Keith Eric Wood is being prosecuted for standing outside a Michigan courthouse and handing out a leaflet that discusses jury nullification. According to Michigan authorities, his leafletting (1) constitutes felony “obstruction of justice,” by “knowingly and intentionally giving the members of a . . . jury pool a pamphlet that encouraged the jurors to violate their oaths and directly contradicted the instructions the jurors would be given thereby tainting the entire jury panel,” and (2) “willfully attempt to influence the decision of a juror in a case [a misdemeanor] by argument or persuasion that was not a part of the proceedings in open court in the trial of the case” (even though the leaflet wasn’t referring to a particular case).

It seems to me that such speech is constitutionally protected, and that the prosecution therefore violates the First Amendment. One can debate whether jury nullification is good or bad for the legal system, but it’s clear that it’s not a crime for jurors to refuse to convict even when the jury instructions seem to call for a guilty verdict. So Wood is encouraging a jury to engage in legal — even if, in the view of some, harmful — conduct.

Under Brandenburg v. Ohio (1969), even advocacy of criminal conduct is constitutionally protected unless it’s intended to and likely to cause imminent criminal conduct by the audience (as opposed to criminal conduct at some unspecified time in the future, see Hess v. Indiana (1973)). It follows that advocacy of noncriminal conduct would be at least as protected. And here Wood (and others like him) are simply encouraging noncriminal conduct at some unspecified time in the future — when there’s plenty of opportunity for counterspeech by the judge (a much more authoritative figure than Wood).

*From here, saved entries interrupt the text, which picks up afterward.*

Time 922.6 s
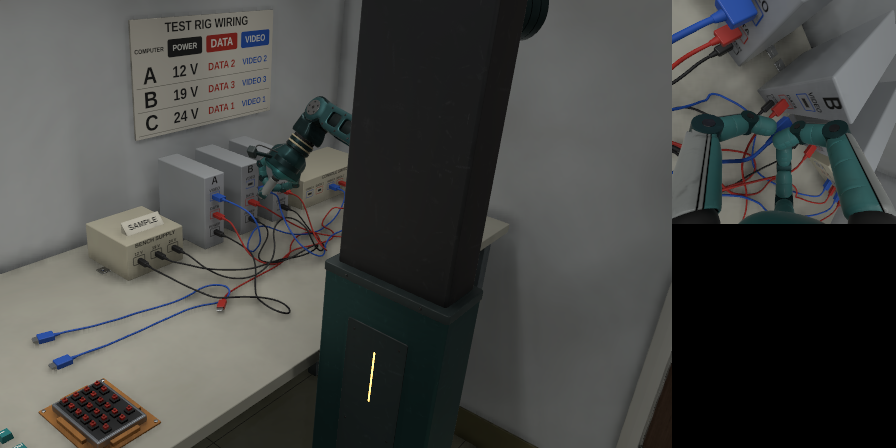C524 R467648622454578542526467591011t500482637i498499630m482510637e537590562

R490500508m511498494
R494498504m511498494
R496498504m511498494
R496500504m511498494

To be sure, the court has often asserted that even speech that falls outside the First Amendment exceptions — such as the Brandenburg incitement exception — can be restricted by laws that are “narrowly tailored” to a “compelling government interest” (the so-called strict scrutiny test, which I discuss in much more detail in my Freedom of Speech, Permissible Tailoring and Transcending Strict Scrutiny article). But whatever that test might mean, it seems to me that it can’t justify restrictions on speech that are motivated by the fear that the speech will persuade people to do harmful things. That is the area that Brandenburg was developed to cover, and allowing the test to uphold such speech restrictions would eviscerate Brandenburg (as I argue in Part II.B of the Transcending Strict Scrutiny article).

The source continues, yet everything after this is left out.